The soundstage trumps both the HD600 and the HE-400i quite a bit. I expected it to be similar to the latter, but it is far wider. Upon careful consideration, I’d actually place this second in terms of soundstage in full-sized headphones I have owned – right after the Beyerdynamic DT990. The wide soundstage complements the fast nature of the headphones as swirling instrumentation in songs travel far and wide without any sense of lag or inaccuracy.

 

 

 

Amp Pairings

 

While the Schiit Magni 2 is more than enough to power these headphones, the Cavalli Liquid Carbon pairing is now my favourite of all time – with the previous favourite being the HE-400i with the Schiit Asgard 2. This is because of the amp’s slightly warm but still detailed nature, adding to the sweetness of the HE-500 quite a bit.

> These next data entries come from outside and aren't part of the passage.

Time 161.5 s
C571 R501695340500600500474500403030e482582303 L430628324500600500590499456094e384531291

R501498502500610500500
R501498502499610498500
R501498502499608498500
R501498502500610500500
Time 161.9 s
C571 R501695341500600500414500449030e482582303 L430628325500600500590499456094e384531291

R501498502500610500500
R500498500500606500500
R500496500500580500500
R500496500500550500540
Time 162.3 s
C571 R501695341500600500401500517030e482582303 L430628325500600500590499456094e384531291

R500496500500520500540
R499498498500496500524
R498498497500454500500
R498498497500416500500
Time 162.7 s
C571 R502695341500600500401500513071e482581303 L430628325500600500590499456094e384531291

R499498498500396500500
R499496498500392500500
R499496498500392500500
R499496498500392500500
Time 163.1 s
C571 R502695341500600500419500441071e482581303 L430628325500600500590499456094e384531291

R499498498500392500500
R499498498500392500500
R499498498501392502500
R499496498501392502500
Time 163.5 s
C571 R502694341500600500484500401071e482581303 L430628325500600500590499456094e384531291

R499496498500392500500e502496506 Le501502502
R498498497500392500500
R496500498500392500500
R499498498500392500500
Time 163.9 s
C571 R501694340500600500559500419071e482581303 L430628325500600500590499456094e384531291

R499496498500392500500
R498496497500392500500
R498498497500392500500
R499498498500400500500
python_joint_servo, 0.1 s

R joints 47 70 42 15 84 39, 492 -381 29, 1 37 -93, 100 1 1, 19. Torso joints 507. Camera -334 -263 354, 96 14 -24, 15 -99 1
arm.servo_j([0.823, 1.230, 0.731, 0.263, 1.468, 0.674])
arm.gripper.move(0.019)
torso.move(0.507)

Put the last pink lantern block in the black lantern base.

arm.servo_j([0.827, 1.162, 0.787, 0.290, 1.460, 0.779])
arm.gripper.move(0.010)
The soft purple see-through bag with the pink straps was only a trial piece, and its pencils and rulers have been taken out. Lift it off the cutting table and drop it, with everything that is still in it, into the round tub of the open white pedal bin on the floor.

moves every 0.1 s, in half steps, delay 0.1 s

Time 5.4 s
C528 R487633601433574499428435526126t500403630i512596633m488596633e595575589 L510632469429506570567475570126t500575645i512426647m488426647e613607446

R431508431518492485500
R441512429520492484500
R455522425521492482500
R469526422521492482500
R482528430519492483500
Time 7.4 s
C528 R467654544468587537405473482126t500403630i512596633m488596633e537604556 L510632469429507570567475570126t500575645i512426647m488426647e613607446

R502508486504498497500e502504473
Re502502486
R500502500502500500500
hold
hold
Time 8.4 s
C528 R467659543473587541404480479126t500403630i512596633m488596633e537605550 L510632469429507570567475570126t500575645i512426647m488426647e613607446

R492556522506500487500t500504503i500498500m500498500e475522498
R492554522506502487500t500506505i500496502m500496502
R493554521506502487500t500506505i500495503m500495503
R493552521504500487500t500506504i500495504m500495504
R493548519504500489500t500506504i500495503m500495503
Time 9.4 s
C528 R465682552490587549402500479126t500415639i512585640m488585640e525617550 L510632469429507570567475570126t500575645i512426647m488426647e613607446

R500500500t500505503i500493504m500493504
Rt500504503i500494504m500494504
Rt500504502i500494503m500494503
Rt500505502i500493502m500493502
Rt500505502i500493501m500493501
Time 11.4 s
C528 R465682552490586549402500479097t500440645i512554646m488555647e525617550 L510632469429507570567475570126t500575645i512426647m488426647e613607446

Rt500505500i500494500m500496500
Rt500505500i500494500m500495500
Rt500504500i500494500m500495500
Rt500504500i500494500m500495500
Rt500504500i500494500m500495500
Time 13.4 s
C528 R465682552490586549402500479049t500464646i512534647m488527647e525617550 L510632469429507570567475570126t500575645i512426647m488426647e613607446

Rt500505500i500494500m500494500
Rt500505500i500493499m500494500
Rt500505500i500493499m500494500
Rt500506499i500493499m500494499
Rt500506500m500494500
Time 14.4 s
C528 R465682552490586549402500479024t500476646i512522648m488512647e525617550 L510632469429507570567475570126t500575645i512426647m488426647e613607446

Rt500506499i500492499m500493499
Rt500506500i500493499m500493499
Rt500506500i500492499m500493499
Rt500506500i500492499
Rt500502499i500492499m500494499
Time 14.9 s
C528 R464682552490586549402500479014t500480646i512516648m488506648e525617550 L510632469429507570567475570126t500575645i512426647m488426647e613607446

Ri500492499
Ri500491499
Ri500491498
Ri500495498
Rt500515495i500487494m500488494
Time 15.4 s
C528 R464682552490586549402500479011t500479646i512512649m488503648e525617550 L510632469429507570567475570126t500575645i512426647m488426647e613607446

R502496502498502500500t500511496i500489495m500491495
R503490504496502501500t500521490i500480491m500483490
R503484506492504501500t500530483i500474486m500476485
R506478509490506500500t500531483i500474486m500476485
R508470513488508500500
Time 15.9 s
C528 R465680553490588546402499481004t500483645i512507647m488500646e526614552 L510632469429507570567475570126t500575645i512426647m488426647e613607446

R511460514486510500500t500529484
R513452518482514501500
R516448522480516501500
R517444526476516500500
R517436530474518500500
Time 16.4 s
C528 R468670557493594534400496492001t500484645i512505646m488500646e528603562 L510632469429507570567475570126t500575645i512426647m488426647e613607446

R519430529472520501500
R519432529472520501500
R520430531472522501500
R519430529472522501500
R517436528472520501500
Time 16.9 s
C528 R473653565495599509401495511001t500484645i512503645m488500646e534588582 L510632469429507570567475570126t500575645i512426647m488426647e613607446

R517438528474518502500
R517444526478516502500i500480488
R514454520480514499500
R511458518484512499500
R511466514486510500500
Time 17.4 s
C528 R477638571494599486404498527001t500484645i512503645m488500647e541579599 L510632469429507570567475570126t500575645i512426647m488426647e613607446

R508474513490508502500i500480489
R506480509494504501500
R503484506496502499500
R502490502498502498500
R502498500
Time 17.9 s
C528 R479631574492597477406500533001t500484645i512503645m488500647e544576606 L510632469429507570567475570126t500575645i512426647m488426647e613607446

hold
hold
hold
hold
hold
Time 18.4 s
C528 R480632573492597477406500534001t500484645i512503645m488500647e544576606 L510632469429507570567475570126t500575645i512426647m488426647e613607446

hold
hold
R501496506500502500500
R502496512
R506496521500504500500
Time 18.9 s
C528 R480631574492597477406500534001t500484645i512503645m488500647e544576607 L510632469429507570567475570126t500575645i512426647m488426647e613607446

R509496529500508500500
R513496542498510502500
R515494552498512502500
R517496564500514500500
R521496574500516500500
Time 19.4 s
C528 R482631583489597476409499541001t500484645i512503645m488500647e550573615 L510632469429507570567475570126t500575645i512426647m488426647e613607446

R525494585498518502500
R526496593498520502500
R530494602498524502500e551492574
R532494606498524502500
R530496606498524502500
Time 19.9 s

The Magni 2, which is transparent, shows the headphone’s true sound and it is still warm and inviting, but the Liquid Carbon just goes that extra step to my ears.

 

To sum up: not portable, need adequate amping as they are planar after all.

 

Conclusion

 

If you have good neck strength, these could easily be on your list of cans to try out. Sadly, they are indeed discontinued. It is likely that very few people will even dare to call these a pair of beautiful cans, or even largely comfortable, but the sonic benefits far outweigh the disadvantages. What you ultimately have here is an incredibly balanced but tonally rich and lush pair of headphones that does not lack in detail – coupled with the best transient speed planar magnets can offer. I would pick it over its younger brother, the HE-400i, any day due to its balanced and natural sounding strength that is well within my comfort zone for treble extension.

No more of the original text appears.